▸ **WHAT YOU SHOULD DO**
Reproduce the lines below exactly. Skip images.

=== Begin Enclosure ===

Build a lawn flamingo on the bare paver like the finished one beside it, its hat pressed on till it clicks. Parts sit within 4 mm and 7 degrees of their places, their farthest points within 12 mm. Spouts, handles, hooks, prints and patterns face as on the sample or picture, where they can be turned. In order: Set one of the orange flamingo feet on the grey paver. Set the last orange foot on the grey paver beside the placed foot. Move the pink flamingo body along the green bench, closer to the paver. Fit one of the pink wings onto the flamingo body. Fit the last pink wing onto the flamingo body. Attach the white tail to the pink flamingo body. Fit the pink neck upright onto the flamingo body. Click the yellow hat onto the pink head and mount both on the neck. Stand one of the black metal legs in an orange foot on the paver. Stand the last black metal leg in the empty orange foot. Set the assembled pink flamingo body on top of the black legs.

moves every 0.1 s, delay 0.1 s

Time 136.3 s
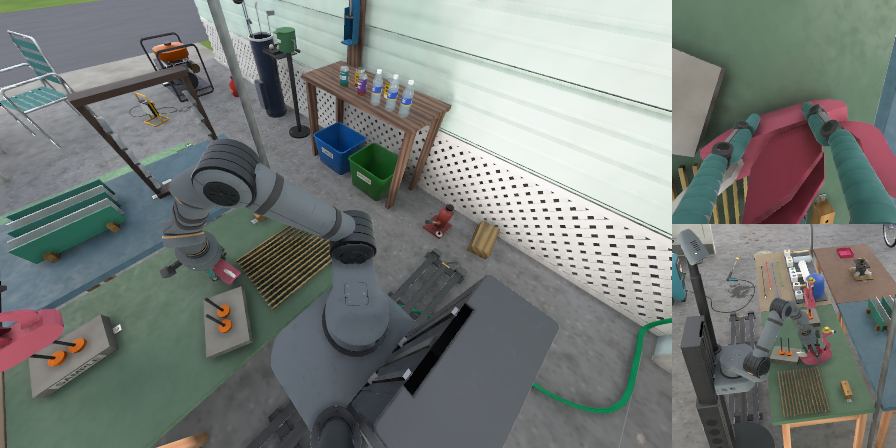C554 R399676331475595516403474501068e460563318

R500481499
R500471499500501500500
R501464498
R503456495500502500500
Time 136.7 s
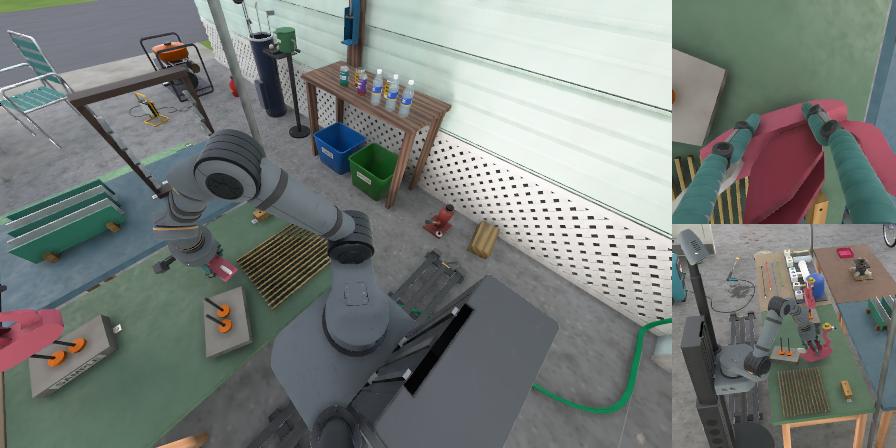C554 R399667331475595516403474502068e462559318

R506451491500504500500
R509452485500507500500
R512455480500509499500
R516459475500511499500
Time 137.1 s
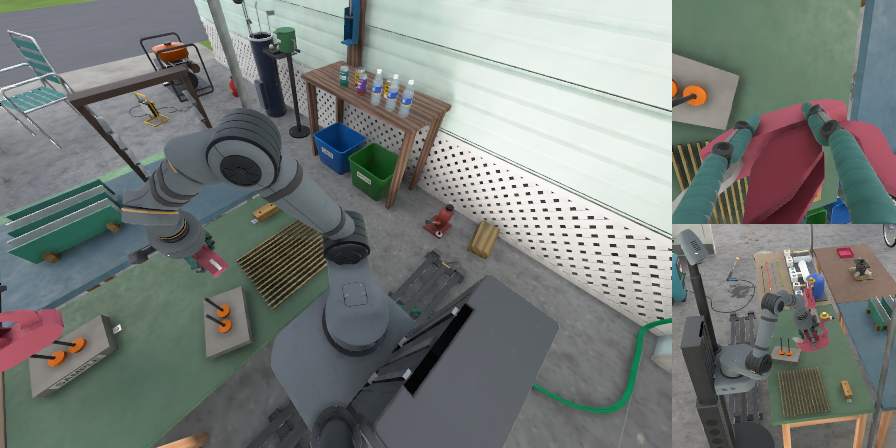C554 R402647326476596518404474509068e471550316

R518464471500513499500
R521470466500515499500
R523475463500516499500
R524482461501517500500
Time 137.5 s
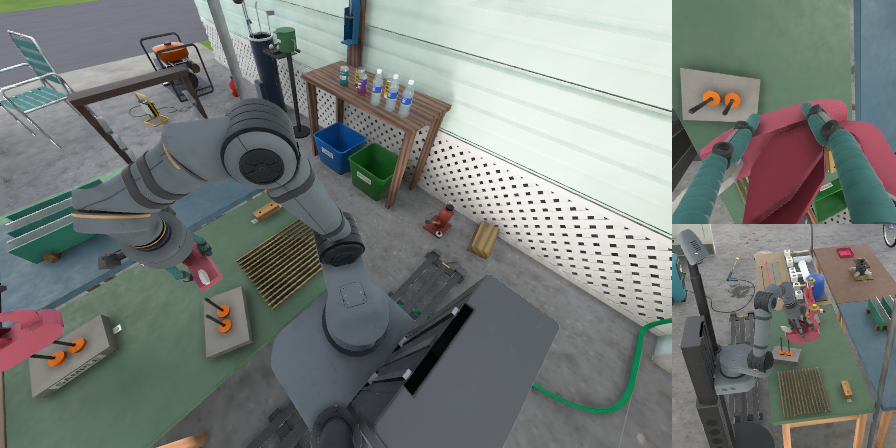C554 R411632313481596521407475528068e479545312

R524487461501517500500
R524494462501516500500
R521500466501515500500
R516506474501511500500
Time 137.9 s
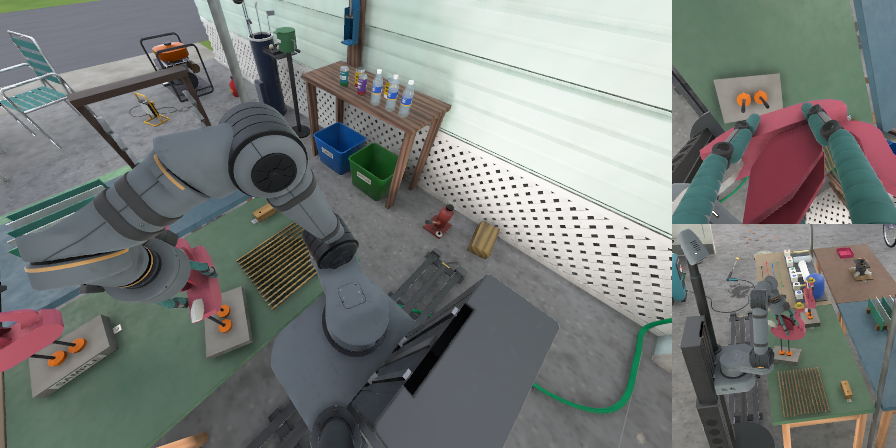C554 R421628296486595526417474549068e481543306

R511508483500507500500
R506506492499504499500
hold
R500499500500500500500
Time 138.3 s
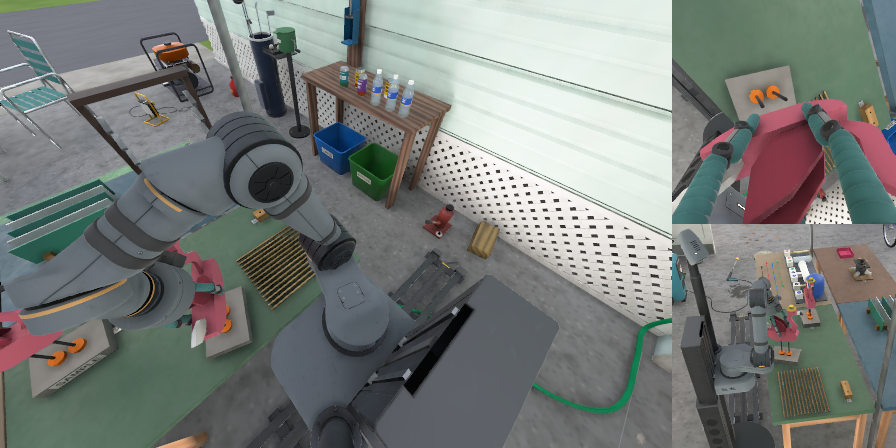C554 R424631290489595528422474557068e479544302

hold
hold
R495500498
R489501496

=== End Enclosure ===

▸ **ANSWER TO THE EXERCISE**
Build a lawn flamingo on the bare paver like the finished one beside it, its hat pressed on till it clicks. Parts sit within 4 mm and 7 degrees of their places, their farthest points within 12 mm. Spouts, handles, hooks, prints and patterns face as on the sample or picture, where they can be turned. In order: Set one of the orange flamingo feet on the grey paver. Set the last orange foot on the grey paver beside the placed foot. Move the pink flamingo body along the green bench, closer to the paver. Fit one of the pink wings onto the flamingo body. Fit the last pink wing onto the flamingo body. Attach the white tail to the pink flamingo body. Fit the pink neck upright onto the flamingo body. Click the yellow hat onto the pink head and mount both on the neck. Stand one of the black metal legs in an orange foot on the paver. Stand the last black metal leg in the empty orange foot. Set the assembled pink flamingo body on top of the black legs.

moves every 0.1 s, delay 0.1 s

Time 136.3 s
C554 R399676331475595516403474501068e460563318

R500481499
R500471499500501500500
R501464498
R503456495500502500500
Time 136.7 s
C554 R399667331475595516403474502068e462559318

R506451491500504500500
R509452485500507500500
R512455480500509499500
R516459475500511499500
Time 137.1 s
C554 R402647326476596518404474509068e471550316

R518464471500513499500
R521470466500515499500
R523475463500516499500
R524482461501517500500
Time 137.5 s
C554 R411632313481596521407475528068e479545312

R524487461501517500500
R524494462501516500500
R521500466501515500500
R516506474501511500500
Time 137.9 s
C554 R421628296486595526417474549068e481543306

R511508483500507500500
R506506492499504499500
hold
R500499500500500500500
Time 138.3 s
C554 R424631290489595528422474557068e479544302

hold
hold
R495500498
R489501496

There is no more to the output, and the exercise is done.